M15 Prerelease: “Pooling it” together

Sealed events are often the most challenging.  They are one of the most random ways to play magic and playing prerelease can be one of the most fun experiences you might have, especially now that Wizards of the Coast has decided to push for seeded packs. 

Prerelease "White"Now before I begin with my experience, I will vent a little about my frustration with these seeded packs.  For Return to Ravnica, I thought they were a welcome experience because they guaranteed some mana fixing and with all the color combinations, it wasn’t too odd to splash into your chosen color.  However, with the recent sets (especially this core set), I prefer the freedom you had making your own deck out of six packs.  I feel like I forced myself into white because of the prerelease card.   The seeded pack itself, wasn’t that “seeded” and I would have personally rather have had a fresh pack with a better chance of opening a planeswalker or a random rare.

That said, the event was incredibly fun and I do understand Wizard’s push into taking complete randomness out of the events as this is geared as a fun way to grab casual players. 

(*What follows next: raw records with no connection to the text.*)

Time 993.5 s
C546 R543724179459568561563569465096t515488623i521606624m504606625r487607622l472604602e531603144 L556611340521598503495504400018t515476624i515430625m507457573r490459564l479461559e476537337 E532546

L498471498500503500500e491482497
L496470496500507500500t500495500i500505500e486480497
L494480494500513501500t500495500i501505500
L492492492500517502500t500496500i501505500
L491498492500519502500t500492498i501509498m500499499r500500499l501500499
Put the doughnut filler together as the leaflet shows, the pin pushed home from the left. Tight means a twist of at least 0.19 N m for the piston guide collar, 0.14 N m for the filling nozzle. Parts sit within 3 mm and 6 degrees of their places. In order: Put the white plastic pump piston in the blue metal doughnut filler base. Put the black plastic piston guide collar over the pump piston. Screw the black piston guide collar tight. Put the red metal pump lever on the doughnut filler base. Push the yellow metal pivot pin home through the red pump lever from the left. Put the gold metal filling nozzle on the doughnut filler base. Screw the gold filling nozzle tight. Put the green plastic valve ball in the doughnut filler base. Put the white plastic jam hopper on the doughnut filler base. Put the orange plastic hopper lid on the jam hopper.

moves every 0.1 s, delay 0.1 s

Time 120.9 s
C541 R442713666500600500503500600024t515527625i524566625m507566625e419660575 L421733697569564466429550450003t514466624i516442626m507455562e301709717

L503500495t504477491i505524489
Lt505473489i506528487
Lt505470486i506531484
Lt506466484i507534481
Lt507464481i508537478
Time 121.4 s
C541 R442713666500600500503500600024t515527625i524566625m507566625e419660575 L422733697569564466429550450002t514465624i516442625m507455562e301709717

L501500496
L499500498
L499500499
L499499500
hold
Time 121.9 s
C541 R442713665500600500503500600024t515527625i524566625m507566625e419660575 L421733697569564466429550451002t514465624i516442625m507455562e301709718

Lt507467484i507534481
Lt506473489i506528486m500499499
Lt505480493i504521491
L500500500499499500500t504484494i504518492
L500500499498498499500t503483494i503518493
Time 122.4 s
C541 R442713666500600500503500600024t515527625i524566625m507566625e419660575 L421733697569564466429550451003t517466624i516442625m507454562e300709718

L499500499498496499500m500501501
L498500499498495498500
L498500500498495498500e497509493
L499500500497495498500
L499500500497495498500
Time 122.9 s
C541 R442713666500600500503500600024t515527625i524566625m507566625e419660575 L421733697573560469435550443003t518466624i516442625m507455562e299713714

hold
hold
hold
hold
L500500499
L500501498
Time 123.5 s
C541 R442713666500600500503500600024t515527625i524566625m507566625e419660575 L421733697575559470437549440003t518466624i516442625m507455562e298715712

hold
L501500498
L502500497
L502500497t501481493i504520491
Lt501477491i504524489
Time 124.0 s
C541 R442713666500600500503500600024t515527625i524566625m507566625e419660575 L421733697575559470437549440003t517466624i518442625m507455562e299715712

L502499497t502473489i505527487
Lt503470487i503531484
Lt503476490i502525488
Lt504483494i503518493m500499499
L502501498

Now, coming into the event, I was mostly unaware of any of the new cards.  I went into the event thinking the blue prerelease rare worked like a clone.  I wasn’t the only person who thought this as well.  This issue was made worse as I decided to go with a Korean prerelease pack.  Even with a tablet with visual spoilers at my disposal, it left me incredibly unprepared.  As I was opening my packs, I didn’t really notice the great blue pool I was getting:

m15 blueI mostly ignored how some of these cards would have worked really well with either Invader Species (if I chose to go with green) or with a lot of the white weenies I had (if I chose to stay with my prerelease color).  I was mostly distracted by these guys:

 m15 sweetThe whole prerelease was centered around one of my favorite planeswalkers and I had nostalgia feels from playing a beast from one of my favorite blocks.  In sealed, however, both can’t hold a deck together unless there is enough synergy.  While Garruk did ensure my victory if I was ever able to cast him in time (7 mana felt impossible to get to), Soul of Zendikar merely felt like a nice fatty.  Five mana is a huge investment to put out a 3/3.  Most of my opponents had faster, more evasive creatures that didn’t care about a turn 7 overcosted Centaur Glade machine.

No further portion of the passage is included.